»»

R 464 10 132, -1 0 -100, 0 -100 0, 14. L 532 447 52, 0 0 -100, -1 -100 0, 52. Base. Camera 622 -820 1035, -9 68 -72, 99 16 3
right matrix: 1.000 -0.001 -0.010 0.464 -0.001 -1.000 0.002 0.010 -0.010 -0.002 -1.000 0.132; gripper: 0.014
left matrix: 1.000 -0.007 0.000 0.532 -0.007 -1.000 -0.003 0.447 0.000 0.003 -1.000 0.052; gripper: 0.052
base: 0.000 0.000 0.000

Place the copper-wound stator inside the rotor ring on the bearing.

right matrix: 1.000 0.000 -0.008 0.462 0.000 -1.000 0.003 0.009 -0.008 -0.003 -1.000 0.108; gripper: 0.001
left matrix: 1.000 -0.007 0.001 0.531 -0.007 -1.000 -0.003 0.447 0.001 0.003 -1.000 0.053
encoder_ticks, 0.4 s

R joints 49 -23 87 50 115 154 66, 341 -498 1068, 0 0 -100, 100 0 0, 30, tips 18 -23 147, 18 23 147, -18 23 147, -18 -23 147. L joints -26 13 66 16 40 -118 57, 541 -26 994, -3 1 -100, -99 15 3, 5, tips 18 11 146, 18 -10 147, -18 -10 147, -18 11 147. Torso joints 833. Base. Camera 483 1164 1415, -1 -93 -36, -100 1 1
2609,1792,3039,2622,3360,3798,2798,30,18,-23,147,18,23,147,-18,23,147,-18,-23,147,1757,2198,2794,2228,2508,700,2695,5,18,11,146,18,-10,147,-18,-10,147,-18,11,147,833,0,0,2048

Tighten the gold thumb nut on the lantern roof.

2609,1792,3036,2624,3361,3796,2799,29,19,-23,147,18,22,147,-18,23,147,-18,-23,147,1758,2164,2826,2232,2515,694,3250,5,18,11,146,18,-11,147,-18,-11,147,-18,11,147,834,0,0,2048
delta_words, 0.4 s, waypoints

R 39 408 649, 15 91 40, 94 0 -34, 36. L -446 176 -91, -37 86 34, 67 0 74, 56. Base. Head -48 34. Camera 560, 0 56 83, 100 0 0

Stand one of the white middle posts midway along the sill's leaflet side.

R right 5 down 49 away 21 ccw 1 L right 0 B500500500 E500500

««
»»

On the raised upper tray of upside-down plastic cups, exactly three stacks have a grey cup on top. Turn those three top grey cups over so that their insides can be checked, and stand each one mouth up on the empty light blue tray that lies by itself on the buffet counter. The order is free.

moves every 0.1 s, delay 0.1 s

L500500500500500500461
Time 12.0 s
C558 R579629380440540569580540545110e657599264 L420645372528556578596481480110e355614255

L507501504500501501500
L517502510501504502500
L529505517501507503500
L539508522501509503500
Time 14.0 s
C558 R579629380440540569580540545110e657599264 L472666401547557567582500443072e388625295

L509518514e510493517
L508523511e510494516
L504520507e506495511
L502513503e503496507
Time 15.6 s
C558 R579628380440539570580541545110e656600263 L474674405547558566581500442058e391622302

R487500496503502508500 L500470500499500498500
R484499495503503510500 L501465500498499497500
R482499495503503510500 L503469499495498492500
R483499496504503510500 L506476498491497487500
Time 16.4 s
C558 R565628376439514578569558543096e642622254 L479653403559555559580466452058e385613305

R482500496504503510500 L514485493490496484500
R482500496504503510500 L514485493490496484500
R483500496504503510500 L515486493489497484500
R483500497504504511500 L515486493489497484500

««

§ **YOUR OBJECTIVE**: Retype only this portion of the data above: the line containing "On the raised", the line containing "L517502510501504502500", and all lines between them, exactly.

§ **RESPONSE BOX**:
On the raised upper tray of upside-down plastic cups, exactly three stacks have a grey cup on top. Turn those three top grey cups over so that their insides can be checked, and stand each one mouth up on the empty light blue tray that lies by itself on the buffet counter. The order is free.

moves every 0.1 s, delay 0.1 s

L500500500500500500461
Time 12.0 s
C558 R579629380440540569580540545110e657599264 L420645372528556578596481480110e355614255

L507501504500501501500
L517502510501504502500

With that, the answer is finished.